С чем же характерно сравнимы ромашовские писания, каковы их “особые приметы”? Вроде бы сочинял “на исторические темы”, да не достает у него типичной по данной традиции иллюстративной обстоятельности. Предметность воспроизводится не столь пространственно, а большей частью вспоминательно, в отсчете с “точки зрения” главного персонажа И, стало быть, фрагментарно-выборочно, хотя, конечно же, для этого требовалось углубительное вживание во все остальное... Запомнился убедительный угол его комнаты, до окна обставленный стопами книг, пользованных при написании “Диофантовых” и предназначавшихся уже на сдачу букинистам, продажу. Были тут труды не только по античности, а и по первобытному миру, позднейшим эпохам, исследования не только по истории, этнографии, философии...

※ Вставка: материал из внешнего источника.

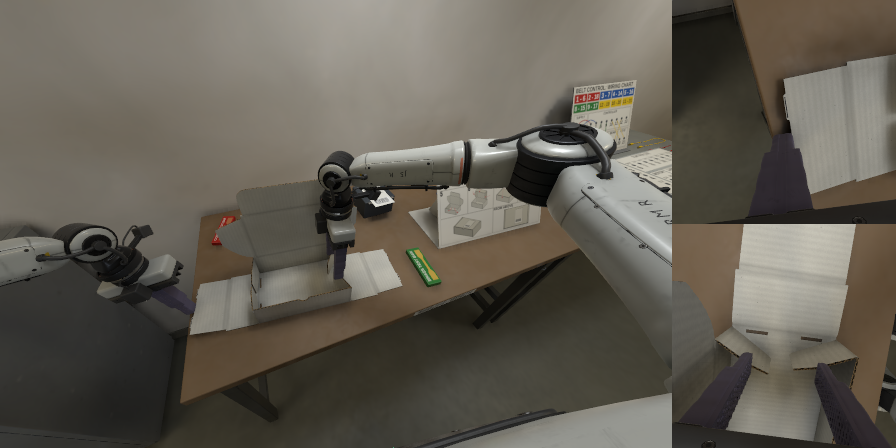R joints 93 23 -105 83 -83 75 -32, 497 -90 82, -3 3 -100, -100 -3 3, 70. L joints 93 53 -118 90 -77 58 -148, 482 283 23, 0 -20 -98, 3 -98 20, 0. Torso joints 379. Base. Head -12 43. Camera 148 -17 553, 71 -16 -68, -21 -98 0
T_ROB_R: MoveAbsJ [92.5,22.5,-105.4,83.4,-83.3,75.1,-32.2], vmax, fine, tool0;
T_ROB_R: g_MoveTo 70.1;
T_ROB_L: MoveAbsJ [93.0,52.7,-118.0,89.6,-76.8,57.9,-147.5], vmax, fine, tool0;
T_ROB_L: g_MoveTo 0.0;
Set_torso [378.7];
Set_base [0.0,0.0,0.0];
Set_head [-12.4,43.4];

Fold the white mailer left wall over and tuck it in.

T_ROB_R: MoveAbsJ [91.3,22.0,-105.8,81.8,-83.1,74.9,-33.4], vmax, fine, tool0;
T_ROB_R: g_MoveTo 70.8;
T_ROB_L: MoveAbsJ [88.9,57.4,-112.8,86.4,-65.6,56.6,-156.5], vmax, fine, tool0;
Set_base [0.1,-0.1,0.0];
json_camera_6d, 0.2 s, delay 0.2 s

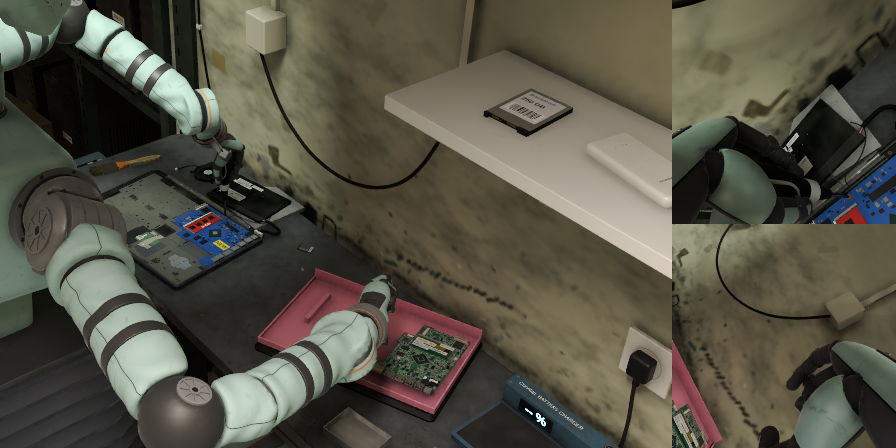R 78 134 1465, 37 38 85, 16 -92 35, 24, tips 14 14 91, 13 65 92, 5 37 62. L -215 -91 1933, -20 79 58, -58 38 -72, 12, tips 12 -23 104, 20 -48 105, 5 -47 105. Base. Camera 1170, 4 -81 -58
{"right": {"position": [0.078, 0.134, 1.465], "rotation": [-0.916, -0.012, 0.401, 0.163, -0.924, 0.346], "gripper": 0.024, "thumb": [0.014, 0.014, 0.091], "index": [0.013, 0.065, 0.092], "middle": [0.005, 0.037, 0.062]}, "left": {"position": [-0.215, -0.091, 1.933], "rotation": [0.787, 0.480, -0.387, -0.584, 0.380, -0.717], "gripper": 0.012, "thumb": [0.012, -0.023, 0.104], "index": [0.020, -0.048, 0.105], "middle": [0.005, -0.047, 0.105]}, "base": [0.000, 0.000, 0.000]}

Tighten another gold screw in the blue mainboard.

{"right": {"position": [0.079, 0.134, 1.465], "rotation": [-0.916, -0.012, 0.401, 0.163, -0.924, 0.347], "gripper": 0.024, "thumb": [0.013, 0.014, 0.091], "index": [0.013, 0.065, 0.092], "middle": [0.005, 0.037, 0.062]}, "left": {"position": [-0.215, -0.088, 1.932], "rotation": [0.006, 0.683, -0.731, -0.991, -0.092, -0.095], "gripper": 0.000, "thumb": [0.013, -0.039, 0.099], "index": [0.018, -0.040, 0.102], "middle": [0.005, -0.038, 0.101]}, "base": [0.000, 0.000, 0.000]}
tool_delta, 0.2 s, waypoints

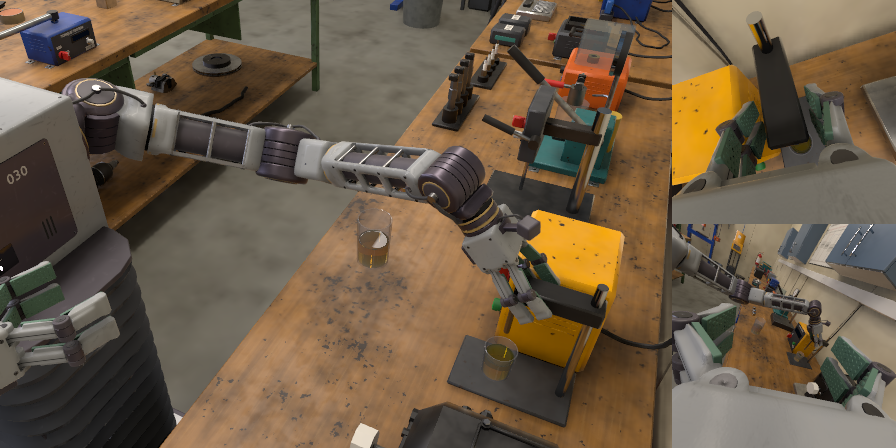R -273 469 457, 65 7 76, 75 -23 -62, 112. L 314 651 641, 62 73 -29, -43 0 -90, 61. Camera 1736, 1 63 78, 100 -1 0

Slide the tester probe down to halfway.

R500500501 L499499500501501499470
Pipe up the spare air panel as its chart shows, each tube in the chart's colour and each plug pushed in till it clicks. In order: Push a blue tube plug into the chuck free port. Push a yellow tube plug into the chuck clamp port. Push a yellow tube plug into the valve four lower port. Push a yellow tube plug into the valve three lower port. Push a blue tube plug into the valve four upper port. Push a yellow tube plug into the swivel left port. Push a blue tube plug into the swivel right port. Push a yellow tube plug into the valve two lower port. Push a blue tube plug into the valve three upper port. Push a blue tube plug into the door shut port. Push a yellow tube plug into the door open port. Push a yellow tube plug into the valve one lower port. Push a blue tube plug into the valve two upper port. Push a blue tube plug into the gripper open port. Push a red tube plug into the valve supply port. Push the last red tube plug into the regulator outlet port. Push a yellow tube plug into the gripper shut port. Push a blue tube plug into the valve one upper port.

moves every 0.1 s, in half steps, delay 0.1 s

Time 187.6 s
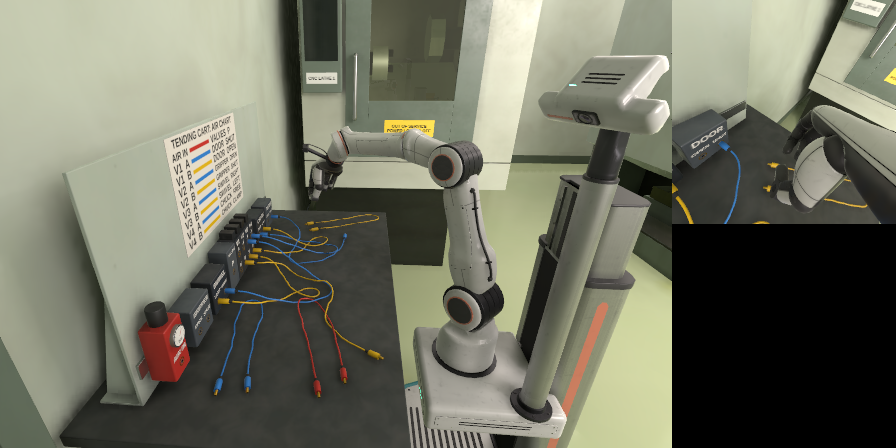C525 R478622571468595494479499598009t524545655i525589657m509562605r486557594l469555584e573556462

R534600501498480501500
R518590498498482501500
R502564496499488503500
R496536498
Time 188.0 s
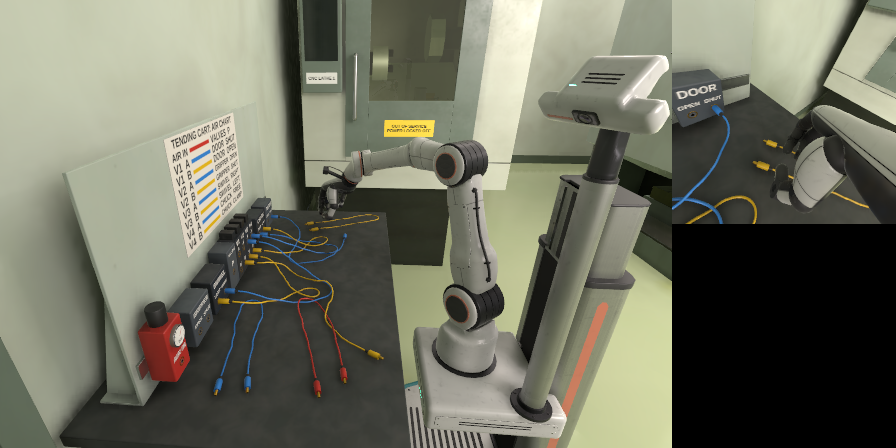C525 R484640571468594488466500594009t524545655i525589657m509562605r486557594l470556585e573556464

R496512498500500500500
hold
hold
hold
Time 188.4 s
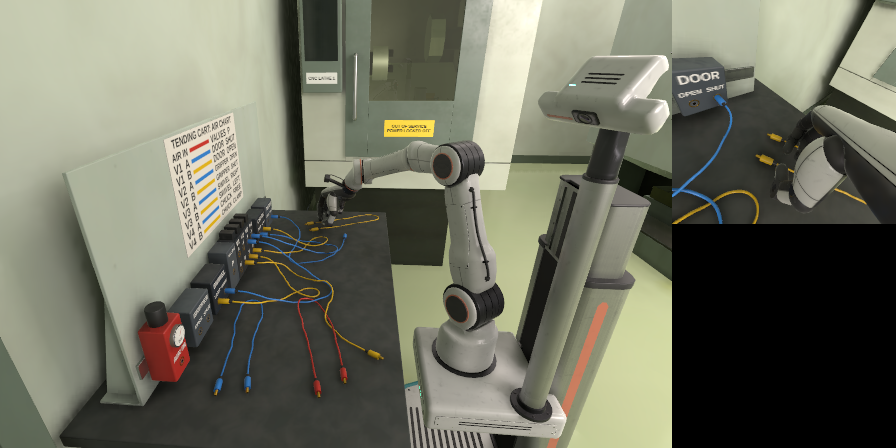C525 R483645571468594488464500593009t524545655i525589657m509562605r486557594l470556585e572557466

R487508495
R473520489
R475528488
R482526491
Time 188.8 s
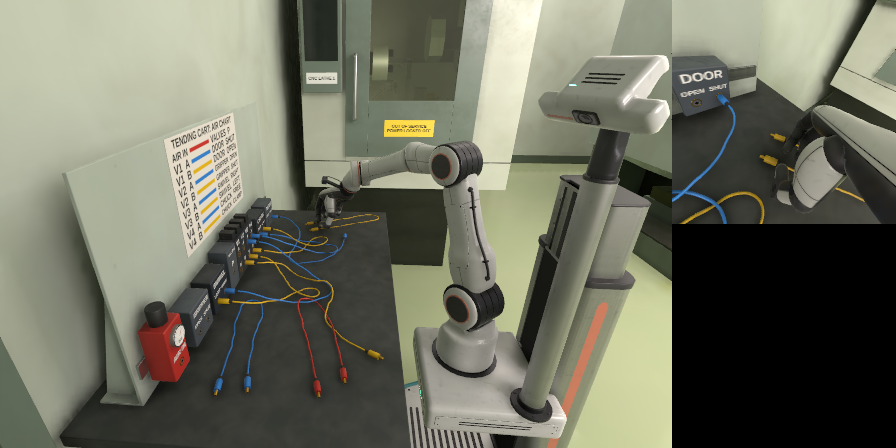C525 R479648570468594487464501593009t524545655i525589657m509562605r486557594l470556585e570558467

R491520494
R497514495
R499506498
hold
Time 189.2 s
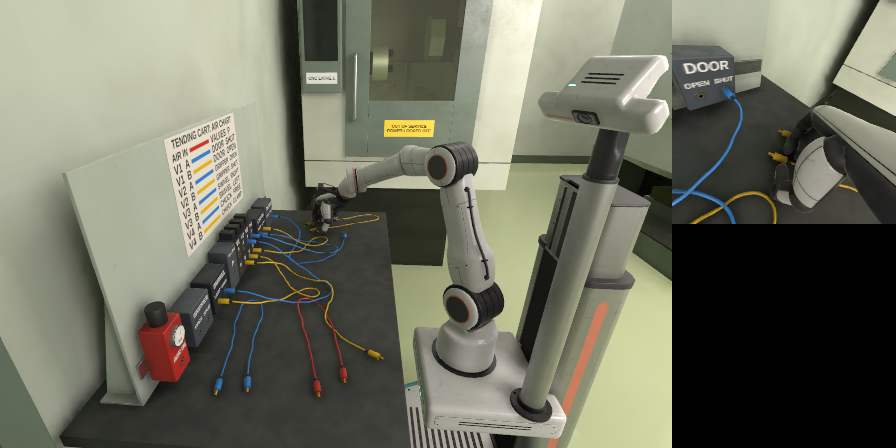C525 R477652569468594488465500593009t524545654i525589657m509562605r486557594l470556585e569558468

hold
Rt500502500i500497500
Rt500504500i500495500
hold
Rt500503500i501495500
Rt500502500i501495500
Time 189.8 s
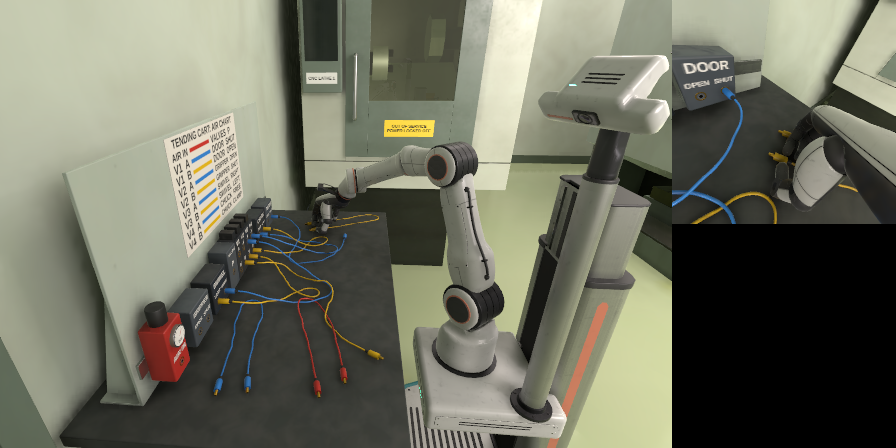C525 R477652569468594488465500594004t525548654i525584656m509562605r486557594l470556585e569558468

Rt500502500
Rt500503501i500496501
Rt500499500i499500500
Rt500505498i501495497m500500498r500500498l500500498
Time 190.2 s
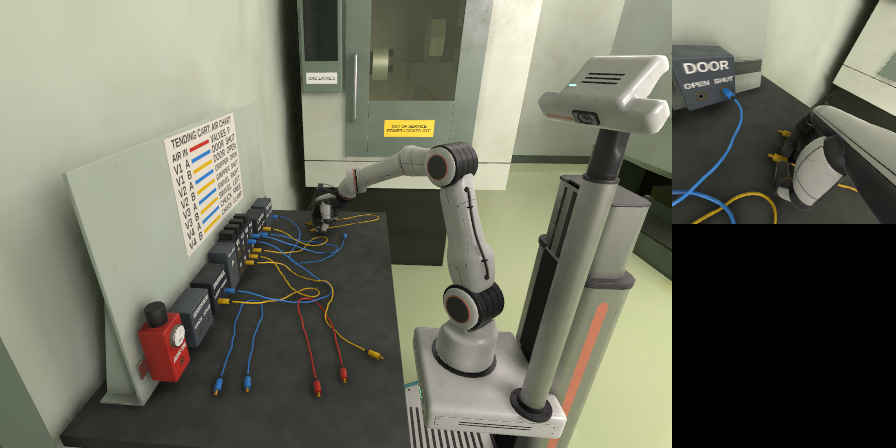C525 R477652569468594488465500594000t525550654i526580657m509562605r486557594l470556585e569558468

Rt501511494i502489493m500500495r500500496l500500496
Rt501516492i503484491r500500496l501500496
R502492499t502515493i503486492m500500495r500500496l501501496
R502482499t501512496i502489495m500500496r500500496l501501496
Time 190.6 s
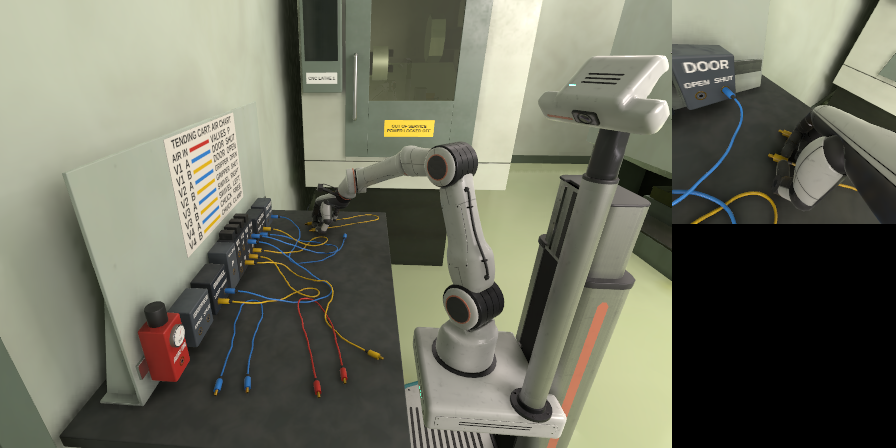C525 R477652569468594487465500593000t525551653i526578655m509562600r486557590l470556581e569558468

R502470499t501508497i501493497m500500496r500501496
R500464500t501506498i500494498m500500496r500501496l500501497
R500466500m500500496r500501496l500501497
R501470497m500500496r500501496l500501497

Знаю, что в юности, затем и в зрелые лета ходил он в археологических экспедициях по родному Прикамью, состоял научным работником краеведческого музея в Березниках. Но и при регулярном историческом осознании в раскопах, экспонатах, думаю, занимали его не столько признаки прошлого, сколько знаки общного-извечного. В произведениях Ромашова постоянно взаимодействуют три времени. Если в привычной истерической беллетристике воспоминания последовательными объемами чередуются с картинами из Среды основного описываемого, то у Ромашова памятные отображения часто перестраиваются и сплошь перебивчаты моментами возврата к меняющемуся исходному измерению. Даже в “Осташе”, где события, казалось бы, тянутся календарно по замкнутой округе пермской глубинки, обязательны из уст ли ведущего героя, других участников перепады то в мифологическую древность, то в нарочито мифологизированные летописные или церковные предания. Ну а с третьим “хронометром”, сквозящим в любой ромашовской строке, наличествует сам сообщающий и осмысляющий это автор.
Говорилось, что язык его прозы необычайно близок к поэтическому. Знаю, что Андрей Павлович сочинял и стихи, хотя никогда не печатал, мне лично не показывал, не произносил. По трем его повествованиям прозаические пласты прорежаются непременными стихотворными цитатами — из античного наследия, русского фольклора, первобытных песенных заклинаний. Они образуют специфический слой, исполняя, на мой ум, “хоровые партии” голосового медитационного раскачивания ради общего продвижения. Подозреваю, что здесь не только отрывки из соответствующих источников, есть и элементы авторских стилизаций, интерпретаций, да поместно изыскивать не берусь... Слышал по поводу его письма определения “прозрачное, кристальное, филигранное” — Ромашов был единственным встреченным мною писателем, кто не стучал на пишмашинке, а вырисовывал свои страницы ясным почерком, не терпя малейших помарок, — то есть очень много раз перерисовывал, кажется, что эта “словесная чистота” затвердила свою пробу и в типографских наборах. А предельная смысловая концентрация его скупых эпитетов на вес также соответствует поэзии, и если в параметрах прозаических тексты представляются малопротяженными, то в стиховых обсчетах обретали бы формы, весьма объемистые.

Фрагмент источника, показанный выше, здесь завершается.